Frequency-aware downsampling and upsampling blocks

Traditional approaches use blurring kernels in the downsampling and upsampling process to reduce aliasing artifacts. Instead, this paper takes advantage of the inherent properties of the wavelet transform to better upsample and downsample (shown in Figure 3).

This enhances the recognition of high-frequency information in these operations. In particular, the downsampling block takes a tuple of input features Fi, potential z, and time embedding t and processes them through a series of layers to return downsampled features and high-frequency subbands. These returned subbands serve as additional input for upsampling the features based on frequency cues within the upsampling block.

Figure 3. overview of frequency-aware downsampling and upsampling blocks

Experiment

Data-set

Experiments were performed on 32x32 CIFAR-10, 64x64 STL-10, and 256x256 CelebA-HQ and LSUN-Church data sets. Experiments were also conducted on CelebA-HQ (512 & 1024) high-resolution images to verify the effectiveness of the Tianan method at higher resolutions.

Valuation index

Image quality is measured by Frechet Inception Distance (FID) and sample diversity is measured by Recall; as with DDGAN, FID and Recall are computed for 50,000 generated samples. Estimation speed is measured by average inference time over 300 trials with a batch size of 100. In addition, inference time for high resolution images such as CelebA-HQ 512 x 512 is calculated from batches of 25 samples.

Experimental results

Figure 4: Example of generation at Celeba-HQ

Comparison results with typical generative models such as VAE, GAN, and diffusion models for each dataset are shown in Tables 1, 2 and 3 Compared toVAE' s SOTA,or strongest model, the proposed method significantly outperformed all evaluation metrics. In particular,FID, whichrepresents image quality, was more than four times higher thanVAE.

Compared toGAN'sSOTA, the estimation speed is at about the same level and the image quality is also higher. With respect to diversity, it is 10% higher thanGAN in all cases.

Compared to the Diffusion modeland DDGAN, the proposed methodachieved the highest estimation speed among theDiffusionmodels. In particular, it is more than 500 times faster than SOTA for Diffusion. Image quality and diversity are also top-ranked, in some cases1~2points higher thanSOTA for diffusion models. It also outperformed the prior study,DDGAN, on all evaluation metrics.

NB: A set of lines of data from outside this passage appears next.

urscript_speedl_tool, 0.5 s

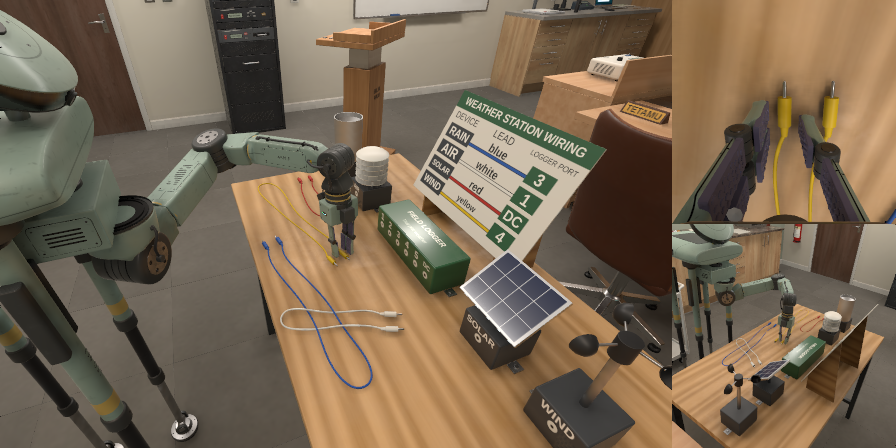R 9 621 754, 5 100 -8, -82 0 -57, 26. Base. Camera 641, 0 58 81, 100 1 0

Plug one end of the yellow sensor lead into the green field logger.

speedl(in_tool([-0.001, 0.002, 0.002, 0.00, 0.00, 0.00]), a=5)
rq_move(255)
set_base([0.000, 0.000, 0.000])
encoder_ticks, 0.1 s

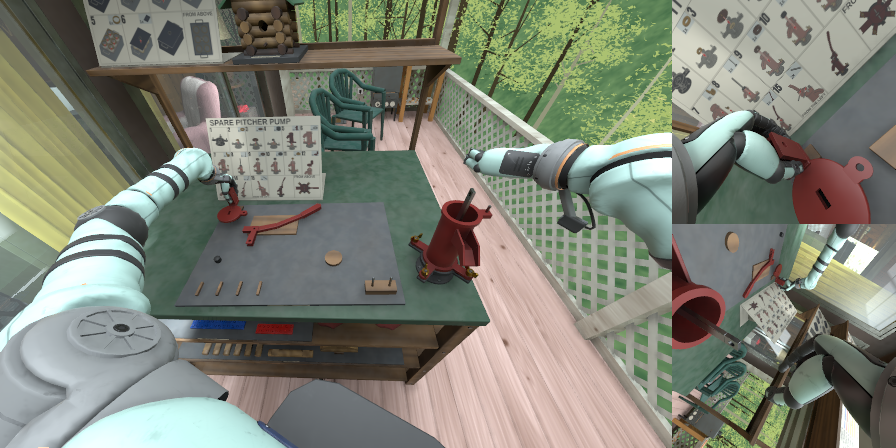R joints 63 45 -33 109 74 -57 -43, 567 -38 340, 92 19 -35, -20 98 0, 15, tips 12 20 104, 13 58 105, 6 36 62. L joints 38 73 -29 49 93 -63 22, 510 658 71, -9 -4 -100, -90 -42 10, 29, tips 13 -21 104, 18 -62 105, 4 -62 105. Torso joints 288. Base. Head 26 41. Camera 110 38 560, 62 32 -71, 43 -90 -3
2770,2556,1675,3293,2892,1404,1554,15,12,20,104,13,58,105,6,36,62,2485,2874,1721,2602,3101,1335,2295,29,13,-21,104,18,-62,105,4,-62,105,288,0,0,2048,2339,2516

Effectiveness of generators incorporating wavelets

The effect of each individual component of the proposed generator was tested on CelebA-HQ 256x256. Here, the full model includes residual connections, up-sampling, down-sampling blocks, and bottleneck blocks. As shown in Table 4, each component has a positive impact on the model performance. The best performance is achieved with 5.94 by applying all three proposed components. However, the improvement in performance comes at a slight cost in terms of estimation speed.

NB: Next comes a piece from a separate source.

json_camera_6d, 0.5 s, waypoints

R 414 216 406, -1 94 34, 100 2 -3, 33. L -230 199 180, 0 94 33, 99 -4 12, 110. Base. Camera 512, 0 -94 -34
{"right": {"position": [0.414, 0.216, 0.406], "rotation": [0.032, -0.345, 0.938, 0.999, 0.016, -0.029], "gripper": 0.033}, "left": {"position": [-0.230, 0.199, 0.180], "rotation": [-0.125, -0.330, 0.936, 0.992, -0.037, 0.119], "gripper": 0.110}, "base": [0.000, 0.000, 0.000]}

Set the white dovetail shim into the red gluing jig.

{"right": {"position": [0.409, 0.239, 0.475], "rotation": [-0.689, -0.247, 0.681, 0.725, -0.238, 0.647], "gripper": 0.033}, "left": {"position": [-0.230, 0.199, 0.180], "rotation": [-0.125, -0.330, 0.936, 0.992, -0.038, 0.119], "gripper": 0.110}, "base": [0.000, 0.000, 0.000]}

Table 4: Effects of generators incorporating wavelets.

Execution time for generating one image

Moreover, as expected in a real application, the proposed method in a single image shows excellent speed. Table 5 shows the time and key parameters. The proposed method is able to generate images up to 1024 x 1024 in only 0.1 second, which is the first diffusion model to achieve near real-time performance.

Figure 5.Estimation time for a single image generated using our full model for each benchmark set

Conclusion

We introduced a new diffusion model called Wavelet Diffusion, which shows excellent performance in both image quality and sampling rate. By incorporating wavelet transforms in both the image and feature space, the proposed method achieves state-of-the-art execution speed in diffusion models, closing the gap with SOTA in GANs and obtaining nearly comparable image generation quality compared to StyleGAN2 and other diffusion models. Furthermore, the proposed method provides faster convergence than the baseline DDGAN, confirming the efficiency of the proposed framework.